Prüfungsphasen bedeuten für viele Studierende massive Anspannung: Schlafprobleme, Herzklopfen, Blackouts in der Klausur. Statt komplizierter Mentaltechniken setzen immer mehr Ratgeber auf minimalistische Kniffe, die direkt vor oder während der Prüfung eingesetzt werden.

Ein Ansatz sind kurze Körper‑Fokus‑Übungen, die den Stress aus dem Kopf in eine gezielte Wahrnehmung umlenken. Ergänzend dazu kommen einfache Atemtechniken, Powerposen und Schreibübungen zum Einsatz, die das Arbeitsgedächtnis entlasten und das Sicherheitsgefühl stärken. Gemeinsam haben diese Methoden, dass sie ohne Vorbereitung funktionieren und sich unauffällig im Schul- und Uni‑Alltag nutzen lassen.

Mit den Zehen wackeln: Körperfokus in der Prüfung

Ein oft beschriebener „simple Trick“ ist der Zehen‑Fokus kurz vor oder während des Tests oder der Klausur. Dabei werden die Zehen leicht bewegt, während die Aufmerksamkeit gezielt auf dieses Körpergefühl gelenkt wird. Diese Mini‑Übung kann den akuten Oberflächenstress dämpfen, weil das Gehirn einen klaren, ungefährlichen Reiz erhält. Wer sich auf die Empfindungen in Füßen oder Händen konzentriert, nimmt Herzrasen und Grübelgedanken für einige Momente weniger stark wahr.

Praktisch: Die Methode ist völlig unauffällig, funktioniert auch in mündlichen Prüfungen und lässt sich mehrmals hintereinander anwenden, ohne die Konzentration auf die Aufgaben dauerhaft zu stören.

10 Minuten Sorgen aufschreiben vor der Klausur

Ein zweiter Ansatz setzt wenige Minuten vor Prüfungsbeginn an: das strukturlose Aufschreiben von Sorgen. In den 8–10 Minuten vor dem Start werden alle stressenden Gedanken notiert – von „Ich habe Angst zu versagen“ bis hin zu Worst‑Case‑Szenarien und realistischeren Ausgängen. Wer so verfährt, lagert Grübelketten aus dem Kopf auf Papier aus. Das reduziert die innere Gedankenschleife und schafft kognitive Kapazität für Aufgabenstellungen.

Wichtig ist, nicht zu formulieren oder zu analysieren, sondern einfach alles herauszuschreiben.
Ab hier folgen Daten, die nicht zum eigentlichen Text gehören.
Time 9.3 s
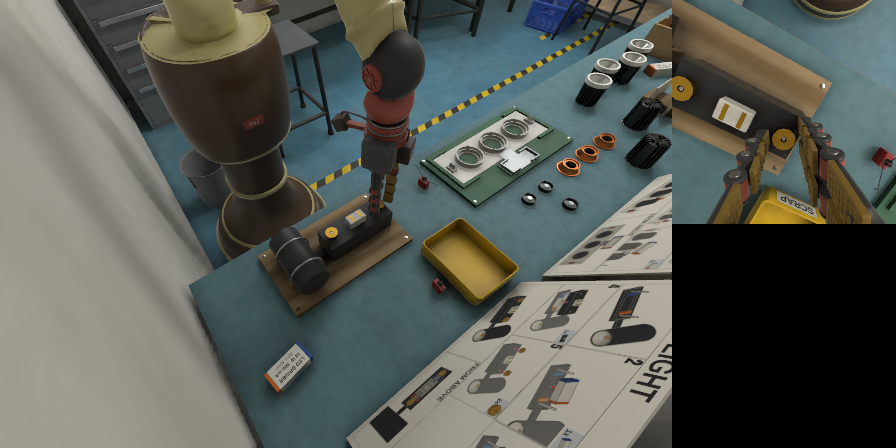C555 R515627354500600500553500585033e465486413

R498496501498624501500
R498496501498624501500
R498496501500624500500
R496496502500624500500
Anschließend wird das Blatt weggelegt, ein paarmal tief durchgeatmet und der Fokus gezielt auf die Prüfungsfragen gelenkt.

Bauchatmung, längeres Ausatmen und kurze Atempause

Atmung beeinflusst direkt Herzschlag, Muskeltonus und Erregungsniveau. Empfehlungen wie die 5‑Sekunden‑Atempause oder ruhige Bauchatmung zielen darauf, das Stress‑System zu drosseln. So hilft es, einige Minuten lang langsam durch die Nase in den Bauch einzuatmen und länger auszuatmen als einzuatmen, etwa vier Sekunden ein, sechs bis acht Sekunden aus. Dieses Verhältnis aktiviert beruhigende Nervenbahnen, was Zittern und innere Unruhe dämpfen kann.

Der Effekt eignet sich besonders in Wartephasen vor dem Aufruf zur mündlichen Prüfung oder direkt nach dem Austeilen von Klausurheften, wenn die Nervosität erfahrungsgemäß einen Höhepunkt erreicht.

Powerpose und Motto: „Ich bin bereit“

Neben Körperfokus und Atmung wird oft eine kurze Powerpose empfohlen. Sie kann bereits ein bis zwei Minuten in einer stabilen Haltung – etwa mit Händen in der Hüfte oder Armen in V‑Form – das subjektive Kontrollgefühl steigern. Parallel nutzen viele Studierende ein einfaches Mindset‑Reframing: Aus „Ich habe Angst“ wird „Mein Körper fährt Energie hoch, ich bin bereit“.

Dieser Perspektivwechsel verändert die Bewertung der Symptome, ohne sie wegzudrücken. Wer Powerpose, Motto‑Satz und ruhige Ausatmung kombiniert, baut sich in wenigen Minuten ein kleines Ritual vor der Prüfung auf. Das senkt die Hemmschwelle, regelmäßig anzutreten, und unterstützt langfristig einen entspannteren Umgang mit Leistungsdruck.